Our architecture is designed to reduce rather than add to these risks, because it does not move data and it inherits existing controls. But classification, permission fidelity, freshness, and scale are industry-wide problems that demand continued engineering investment. The answer is not to slow AI adoption; it is to make the underlying data foundation governed and resilient enough that adoption does not come at the cost of new exposure.

How does this patent strengthen Cohesity's long-term vision for AI-powered data management and cyber resilience?

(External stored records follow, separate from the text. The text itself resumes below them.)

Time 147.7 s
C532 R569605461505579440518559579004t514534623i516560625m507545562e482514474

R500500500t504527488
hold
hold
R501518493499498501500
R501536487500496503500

This patent validates and protects the core architectural bet at the center of our strategy: that enterprise AI should run directly on secondary data, in place, with security first. Being the first data protection vendor to patent this approach gives us defensible, differentiated ground at exactly the intersection where we believe the market is heading. And the fact that the inventors span our engineering and executive leadership, including our CEO, reflects how foundational we consider this to be: it is not a side project, it is central to where the company is going.

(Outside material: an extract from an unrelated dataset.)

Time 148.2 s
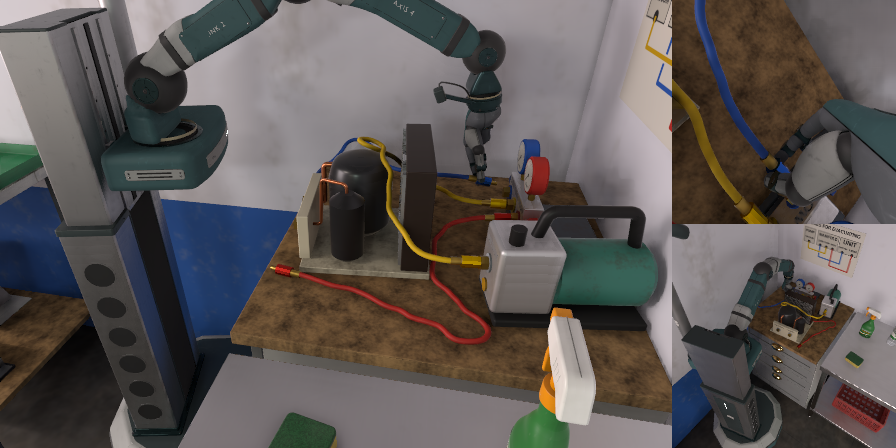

More importantly, it ties together the two halves of our mission. Cohesity exists to keep data secure and recoverable, and to help organizations extract value from it. For a long time, those felt like distinct goals. This innovation unifies them. The protected, immutable, governed recovery data that defends an organization against ransomware and lets it bounce back from an attack becomes the same trusted knowledge source that grounds its AI. One data estate delivers both cyber resilience and enterprise intelligence, without the customer having to maintain two separate worlds.

That has real strategic implications. It means every investment a customer makes in strengthening their data protection posture also makes their data more AI-ready, and every step toward AI-driven insight is built on a resilient, governed foundation rather than undermining it. The two reinforce each other.

Looking ahead, the patent anchors a platform we will continue to extend by deepening Cohesity Gaia, expanding the data types and workflows it supports, and moving toward more agentic capabilities — all while preserving the in-place, governed model that makes it safe. Our long-term vision is for the backup estate to be recognized as the secure foundation for enterprise AI, and this patent is a meaningful marker on that path.